How to efficiently compare two maps of strings in C++ only for a subset of the keys

Question

I'm wondering if only by applying some standard algorithms is possible to write a short function which compares two std::map<string, string> and returns true if all the key-value (but some) pairs are true.

For example, these two maps should be evaluated as equal

map<string,string> m1, m2;

m1["A"]="1";
m2["A"]="1";

m1["B"]="2";
m2["B"]="2";

m1["X"]="30";
m2["X"]="340";

m1["Y"]="53";
m2["Y"]="0";

Suppose that the two maps have same size and all their elements must be pairwise compared except the value stored by the key "X" and key "Y". A first attempt would be a very inefficient double nested for loop.

I'm sure a better solution can be achieved.

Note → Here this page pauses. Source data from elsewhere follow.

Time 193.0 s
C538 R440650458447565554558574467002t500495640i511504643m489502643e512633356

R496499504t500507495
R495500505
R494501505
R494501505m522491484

Your definition of what it means for two maps to be equivalent (not equal) is ambiguous. What do you mean all but some? How many should there at least be, one? — Paul Manta, Dec 12 '11 at 10:42
By equal do you mean "the same number of elements and the same keys, ignoring the values"? — hmjd, Dec 12 '11 at 10:43
If you want to check if the two maps are completely equal, == should be sufficient. — Sebastian, Dec 12 '11 at 10:46
Excuse me, I wasn't very clear. Suppose the two maps have N elements, but I want to compare only M < N elements and return true if all the M elements are equal, in other words I want to ignore those N-M elements. In the example N=4, M=2 ( i want to return true because the values associated to keys "A" and "B" are equal in both `m1` and `m2` A templatized solution is welcome... — linello, Dec 12 '11 at 10:47
@Als, has stated using `std::equal` in which you can specify the range of elements to check so this should suffice. — hmjd, Dec 12 '11 at 10:49

Sebastian Mach · Accepted Answer · 2019-07-26T07:24:27.623

I am not sure what exactly you are looking for, so let me first give complete equality and then key equality. Maybe the latter fits your needs already.

Complete Equality

(While standard equivalence can be tested using std::map's own comparison operators, the following can be used as a base for a comparison on a per-value basis.)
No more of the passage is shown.